The countergambit is considered better for White after 4.d4 fxe4 5.Nxe5 Qf6 6.Ng4 Qg6 7.Bf4 or 5...Nf6 6.Bg5.

==Other lines==
- 3...Nge7 is the unusual Kmoch Variation, advocated by Hans Kmoch. According to Reuben Fine, citing analysis by Kmoch, Black equalizes after 4.d4 exd4 5.Bc4 d5 6.exd5 Nxd5 7.0-0 Be7 8.Nxd4 Nxd4 9.cxd4 Be6. The variation has also been attributed to Richard Réti due to him having tried it against Savielly Tartakower, though he lost. Recent analysis gives White the edge, i.e. 1.e4 e5 2.Nf3 Nc6 3.c3 Nge7 4.Bc4 (immediately targeting f7) d5 5.exd5 Nxd5 and now either 6.0-0 or 6.Qb3 lead to a White advantage. Also playable for White is 4.Bb5 which transposes to a line of the Cozio Defense to the Ruy Lopez.
- 3...d6 reinforces the e5-pawn and intends to show that c3 was unnecessary. It is considered passive, however, and does not present White with any problems. White's most common next move is 4.d4. Alternatives include 4.Bb5, which transposes to the Ruy Lopez, and 4.Bc4, which transposes to the Italian Game.
- 3...Be7 is another passive variation that White typically responds to with 4.d4.

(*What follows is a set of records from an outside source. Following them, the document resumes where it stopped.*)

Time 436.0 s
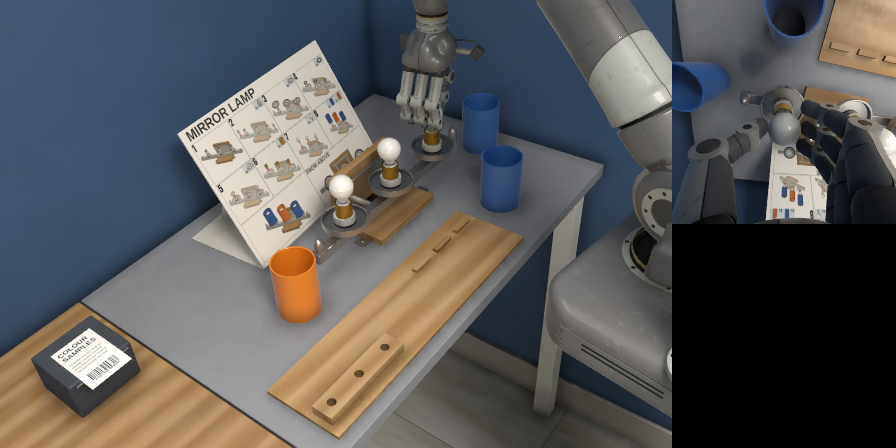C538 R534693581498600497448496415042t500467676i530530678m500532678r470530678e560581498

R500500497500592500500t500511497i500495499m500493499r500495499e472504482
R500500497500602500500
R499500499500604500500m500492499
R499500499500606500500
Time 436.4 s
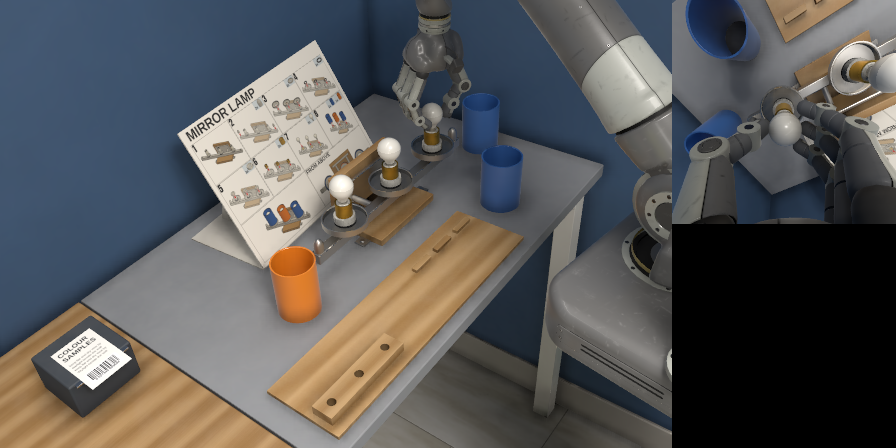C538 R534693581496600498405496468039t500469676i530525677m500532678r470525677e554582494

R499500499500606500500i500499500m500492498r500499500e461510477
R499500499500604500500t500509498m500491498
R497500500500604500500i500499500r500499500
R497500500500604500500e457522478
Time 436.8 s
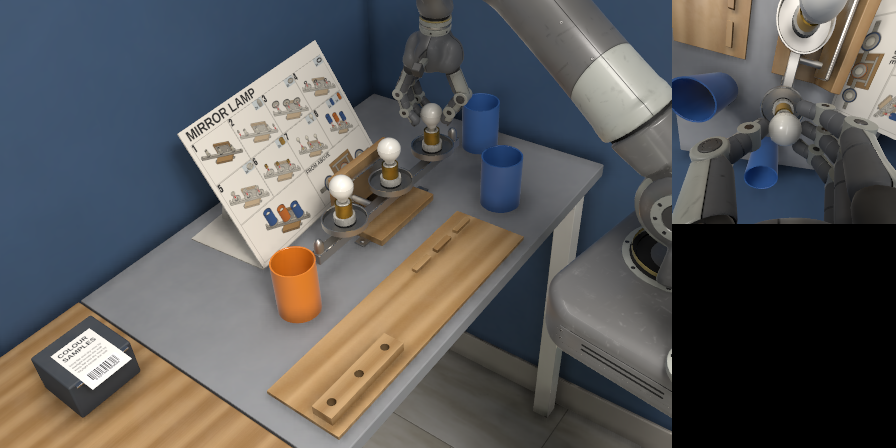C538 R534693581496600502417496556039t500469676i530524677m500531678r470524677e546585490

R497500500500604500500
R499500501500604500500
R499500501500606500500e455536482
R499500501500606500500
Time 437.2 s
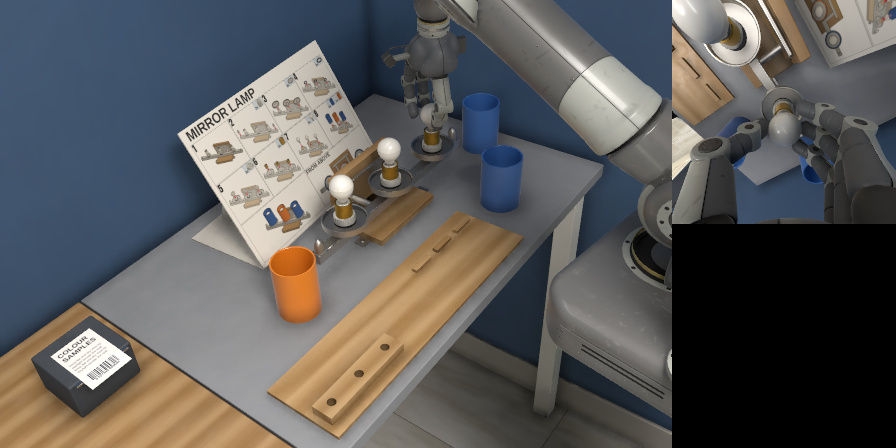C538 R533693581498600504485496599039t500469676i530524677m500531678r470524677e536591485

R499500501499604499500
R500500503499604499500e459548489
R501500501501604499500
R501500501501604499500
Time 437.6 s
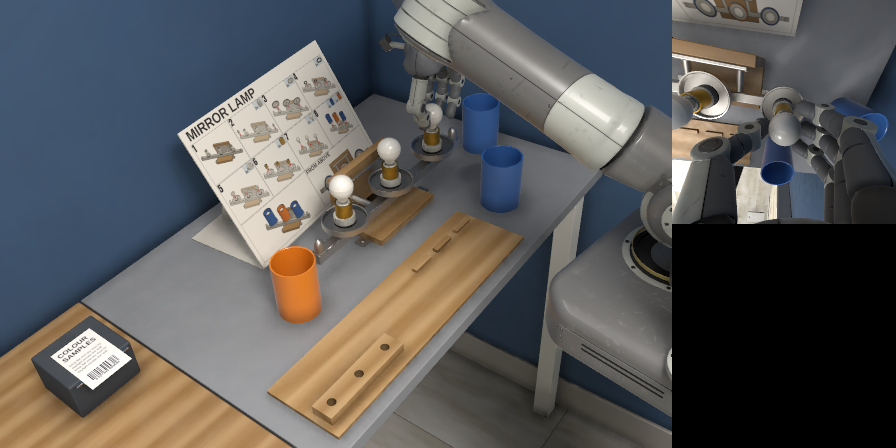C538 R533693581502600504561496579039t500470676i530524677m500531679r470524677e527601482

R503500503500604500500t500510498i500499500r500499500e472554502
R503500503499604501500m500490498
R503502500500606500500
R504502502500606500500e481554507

- 3...Bc5?! is typically met with 4.d4 or 4.b4, both of which force the bishop to move again.

==Illustrative games==
Here are two games illustrating the wild tactical play that often develops in the 3...d5 4.Qa4 f6 5.Bb5 Ne7 line:

- Mikhail Chigorin vs. George H.D. Gossip, New York 1889:
1. e4 e5 2. Nf3 Nc6 3. c3 d5 3...Nf6 is the safest response if Black is not well versed in the ensuing complications—as Gossip proves not to be. 4. Qa4 f6 5. Bb5 Ne7 6. exd5 Qxd5 7. 0-0 7.d4! is the main line today. 7... Bd7 7...e4! 8.Ne1 Bf5 9.f3 leads to equality. 8. d4 e4 9. Nfd2 Ng6? 9...f5! or 9...0-0-0 was better. 10. Bc4 Qa5 11. Qb3 f5? 11...0-0-0! was the best chance. 12. Bf7+ Ke7? 12...Kd8 is forced. 13. Nc4! Setting up a problem-like finish. 13... Qa6 14. Bg5+! Kxf7 15. Nd6# Black's king cannot escape the double check.

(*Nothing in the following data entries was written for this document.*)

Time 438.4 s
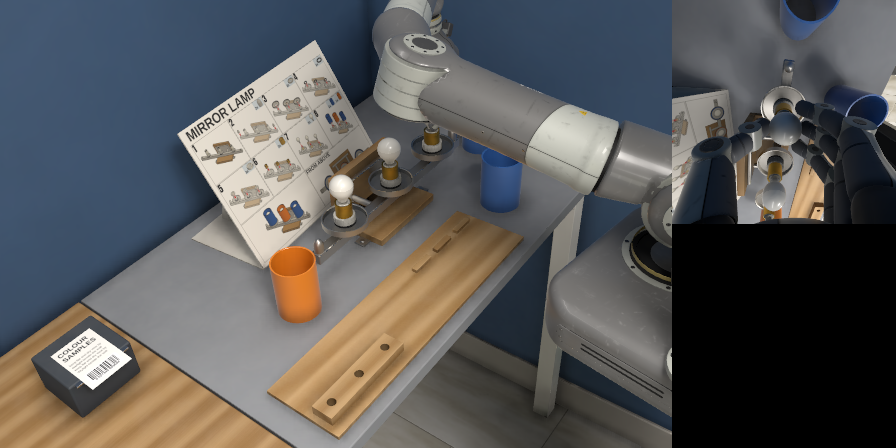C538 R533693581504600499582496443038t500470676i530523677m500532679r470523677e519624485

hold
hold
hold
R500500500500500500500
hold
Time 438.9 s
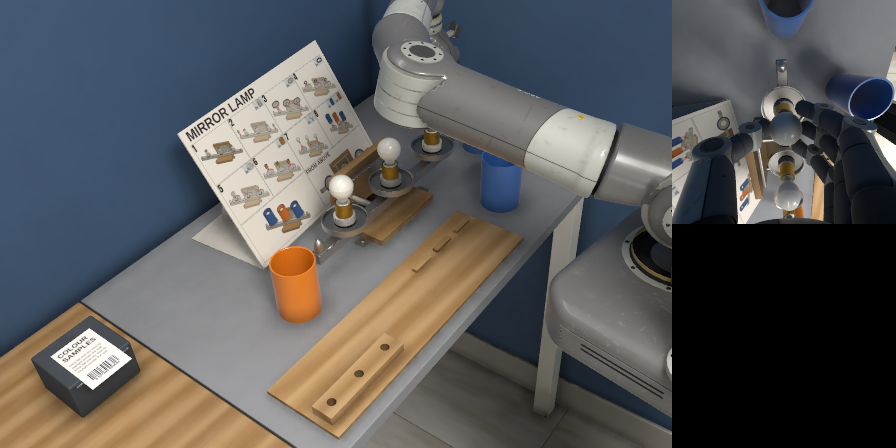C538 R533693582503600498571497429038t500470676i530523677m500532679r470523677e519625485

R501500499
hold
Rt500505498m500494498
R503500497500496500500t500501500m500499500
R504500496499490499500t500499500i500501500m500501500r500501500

- S. Kaouras vs. R. Vorlop, e-mail 2003:
1. e4 Nc6 2. Nf3 e5 3. c3 d5 4. Qa4 f6 5. Bb5 Nge7 6. exd5 Qxd5 7. d4 7.0–0 is considered the main line, e.g. 7...Bd7 8.d4 a6!? (8...exd4 9.cxd4 Ne5 10.Bxd7+ Qxd7 is equal) 9.c4 Qf7 10.d5 Nb8 11.Bxd7+ Nxd7 12.Nc3 Nf5 13.b4 gave White the advantage in S. Hassan–B. Amin, Cairo 2003. 7... e4 Alternatives are the old move, 7...Bd7, and 7...Bg4, which is currently popular at the international level. 8. c4 Qd7 9. Nfd2 Qxd4 10. 0–0 Bd7 11. Nc3 a6 12. Nb3 Qe5 13. c5 f5 14. g3 Ng6 15. Rd1 Be7 16. Bc4 Nd4 Now White appears to be in deep trouble. 17. Qxd7+! The best practical choice, which inspires White to play very aggressively. 17... Kxd7 18. Be3 Nh4 If 18...Kc8, 19.Bxd4 traps Black's queen. 19. gxh4 Kc8 20. Bxd4 White has three pieces for the queen and the initiative; Black's pieces are uncoordinated. 20... Qf4 21. Be6+ Kb8 22. Ne2 Qf3 23. Ng3 Bxh4 24. Be3 g6 24...f4? 25.Nd2 traps the queen. 25. Rd7 Bf6 26. c6 b5 27. Rd5 Re8 28. Nc5 Bg7 29. Rad1! White creates a by threatening Rd8+. 29... Ka7 30. Rd7 Be5 31. Bxf5 gxf5 32. Nb7+ Qxe3 33. fxe3 Having regained the queen, White has a winning advantage. 33... f4 34. exf4 Bxf4 35. Nd6 Bxd6 36. R1xd6 Kb6 37. Rd1 Re6 38. Re1 e3 39. Rxh7 Rae8 40. Rg7 Kxc6 41. Re2 Re5 42. Nf1 Kd5 43. Kg2 c5 44. Rg3 Kd4 45. h4 c4 46. Rexe3 Rxe3 47. Nxe3 Kd3 48. Kh3 Kd2 49. Nd5 Kc1 50. Rg2 Re5 51. Nf4 b4 52. h5 Kb1 53. h6 Re8 54. Kg4 Rh8 55. Kg5 c3 56. bxc3 bxc3 57. Rh2 c2 58. Nd3 1–0 Notes based on those by International Master Gary Lane.